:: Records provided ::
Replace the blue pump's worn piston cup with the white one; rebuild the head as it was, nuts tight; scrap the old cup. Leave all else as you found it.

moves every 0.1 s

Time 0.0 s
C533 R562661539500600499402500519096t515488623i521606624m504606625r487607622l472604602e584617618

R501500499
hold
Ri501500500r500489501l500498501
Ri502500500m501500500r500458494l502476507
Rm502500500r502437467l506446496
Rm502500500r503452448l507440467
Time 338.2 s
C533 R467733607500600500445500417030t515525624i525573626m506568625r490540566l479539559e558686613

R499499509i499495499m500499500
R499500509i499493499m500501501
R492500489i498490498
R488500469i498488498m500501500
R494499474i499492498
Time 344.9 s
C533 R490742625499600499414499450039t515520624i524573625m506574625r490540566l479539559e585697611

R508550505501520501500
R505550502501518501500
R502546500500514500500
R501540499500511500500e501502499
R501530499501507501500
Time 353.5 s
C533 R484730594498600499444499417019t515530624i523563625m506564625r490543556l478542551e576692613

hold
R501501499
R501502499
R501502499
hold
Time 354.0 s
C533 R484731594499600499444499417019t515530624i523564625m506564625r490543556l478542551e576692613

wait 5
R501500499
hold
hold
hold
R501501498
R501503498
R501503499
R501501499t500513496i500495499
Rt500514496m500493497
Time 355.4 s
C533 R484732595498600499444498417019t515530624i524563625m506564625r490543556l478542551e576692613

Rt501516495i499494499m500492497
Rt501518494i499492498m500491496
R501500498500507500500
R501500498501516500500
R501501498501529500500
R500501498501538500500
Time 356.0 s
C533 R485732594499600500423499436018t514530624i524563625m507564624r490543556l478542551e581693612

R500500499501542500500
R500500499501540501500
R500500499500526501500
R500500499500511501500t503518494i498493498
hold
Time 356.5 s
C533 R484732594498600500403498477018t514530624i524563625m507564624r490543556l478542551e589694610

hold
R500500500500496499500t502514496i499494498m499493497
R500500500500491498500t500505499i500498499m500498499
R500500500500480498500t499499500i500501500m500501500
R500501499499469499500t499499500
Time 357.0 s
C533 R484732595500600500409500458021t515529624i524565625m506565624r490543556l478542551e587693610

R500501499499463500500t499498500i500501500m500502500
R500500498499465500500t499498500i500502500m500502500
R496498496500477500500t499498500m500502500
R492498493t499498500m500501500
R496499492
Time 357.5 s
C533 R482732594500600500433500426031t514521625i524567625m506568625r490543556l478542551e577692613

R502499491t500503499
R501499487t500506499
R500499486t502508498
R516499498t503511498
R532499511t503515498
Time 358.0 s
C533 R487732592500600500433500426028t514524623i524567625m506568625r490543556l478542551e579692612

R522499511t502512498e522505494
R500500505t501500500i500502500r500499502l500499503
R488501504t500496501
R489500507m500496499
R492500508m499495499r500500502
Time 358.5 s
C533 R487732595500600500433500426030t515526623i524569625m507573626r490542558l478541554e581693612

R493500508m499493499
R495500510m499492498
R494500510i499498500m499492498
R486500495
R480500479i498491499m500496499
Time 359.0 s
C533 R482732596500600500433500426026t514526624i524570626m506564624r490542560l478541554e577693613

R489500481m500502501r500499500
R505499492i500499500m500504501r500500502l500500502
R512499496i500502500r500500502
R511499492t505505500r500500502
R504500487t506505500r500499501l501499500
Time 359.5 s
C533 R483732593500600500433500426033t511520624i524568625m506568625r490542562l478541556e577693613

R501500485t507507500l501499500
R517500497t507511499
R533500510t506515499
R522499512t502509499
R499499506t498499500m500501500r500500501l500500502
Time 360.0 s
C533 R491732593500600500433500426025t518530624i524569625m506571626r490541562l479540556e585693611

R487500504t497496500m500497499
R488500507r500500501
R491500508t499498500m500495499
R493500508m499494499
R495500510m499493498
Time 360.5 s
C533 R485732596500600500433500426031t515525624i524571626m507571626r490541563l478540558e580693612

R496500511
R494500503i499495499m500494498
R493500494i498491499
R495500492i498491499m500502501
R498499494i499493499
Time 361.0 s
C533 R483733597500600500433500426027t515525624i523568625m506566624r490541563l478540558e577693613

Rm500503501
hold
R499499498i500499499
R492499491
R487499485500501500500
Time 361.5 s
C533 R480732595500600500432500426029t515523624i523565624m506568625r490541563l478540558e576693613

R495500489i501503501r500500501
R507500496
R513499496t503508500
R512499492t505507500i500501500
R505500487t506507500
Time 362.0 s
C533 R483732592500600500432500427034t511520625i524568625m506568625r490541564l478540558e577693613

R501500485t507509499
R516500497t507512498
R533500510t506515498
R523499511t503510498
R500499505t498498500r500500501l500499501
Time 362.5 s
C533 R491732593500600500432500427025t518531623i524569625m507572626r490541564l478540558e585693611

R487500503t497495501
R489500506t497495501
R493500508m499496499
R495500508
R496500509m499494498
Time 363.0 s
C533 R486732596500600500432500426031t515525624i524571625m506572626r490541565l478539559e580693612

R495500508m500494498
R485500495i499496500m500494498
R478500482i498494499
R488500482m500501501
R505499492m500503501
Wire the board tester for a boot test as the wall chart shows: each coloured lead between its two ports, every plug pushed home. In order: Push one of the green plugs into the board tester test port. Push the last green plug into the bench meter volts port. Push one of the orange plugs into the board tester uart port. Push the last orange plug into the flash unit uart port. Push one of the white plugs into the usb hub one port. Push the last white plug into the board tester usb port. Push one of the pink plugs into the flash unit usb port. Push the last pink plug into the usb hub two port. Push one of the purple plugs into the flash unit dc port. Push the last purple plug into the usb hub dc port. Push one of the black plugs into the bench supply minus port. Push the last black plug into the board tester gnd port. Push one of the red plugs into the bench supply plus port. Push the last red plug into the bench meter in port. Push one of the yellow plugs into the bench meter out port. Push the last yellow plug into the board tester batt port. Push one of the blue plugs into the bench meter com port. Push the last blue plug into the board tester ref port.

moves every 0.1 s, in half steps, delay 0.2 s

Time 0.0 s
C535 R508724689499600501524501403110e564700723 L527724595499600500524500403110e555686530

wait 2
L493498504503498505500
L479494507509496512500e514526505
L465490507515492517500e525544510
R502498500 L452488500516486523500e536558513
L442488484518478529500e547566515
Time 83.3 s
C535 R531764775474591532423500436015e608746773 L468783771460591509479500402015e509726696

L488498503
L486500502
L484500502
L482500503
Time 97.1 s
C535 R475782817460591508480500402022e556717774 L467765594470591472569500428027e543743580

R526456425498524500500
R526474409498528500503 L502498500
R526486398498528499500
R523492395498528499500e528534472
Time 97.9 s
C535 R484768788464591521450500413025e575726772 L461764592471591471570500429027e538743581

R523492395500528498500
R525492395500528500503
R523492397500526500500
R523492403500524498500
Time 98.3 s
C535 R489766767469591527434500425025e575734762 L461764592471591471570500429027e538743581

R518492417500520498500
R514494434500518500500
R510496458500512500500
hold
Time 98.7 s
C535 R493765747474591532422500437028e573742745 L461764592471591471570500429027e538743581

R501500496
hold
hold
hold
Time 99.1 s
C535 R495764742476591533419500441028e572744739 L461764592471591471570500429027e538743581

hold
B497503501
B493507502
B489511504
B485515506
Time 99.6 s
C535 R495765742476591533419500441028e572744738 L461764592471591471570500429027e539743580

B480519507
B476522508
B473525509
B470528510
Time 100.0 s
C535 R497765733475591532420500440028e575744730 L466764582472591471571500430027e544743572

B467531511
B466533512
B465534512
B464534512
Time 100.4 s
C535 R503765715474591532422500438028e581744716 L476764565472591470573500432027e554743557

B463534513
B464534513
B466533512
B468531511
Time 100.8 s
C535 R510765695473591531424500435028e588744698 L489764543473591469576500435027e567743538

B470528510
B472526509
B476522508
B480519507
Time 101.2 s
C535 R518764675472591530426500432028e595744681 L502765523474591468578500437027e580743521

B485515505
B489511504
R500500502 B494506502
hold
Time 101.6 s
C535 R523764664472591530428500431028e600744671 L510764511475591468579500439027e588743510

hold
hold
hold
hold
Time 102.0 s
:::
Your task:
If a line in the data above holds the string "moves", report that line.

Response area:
moves every 0.1 s
moves every 0.1 s, in half steps, delay 0.2 s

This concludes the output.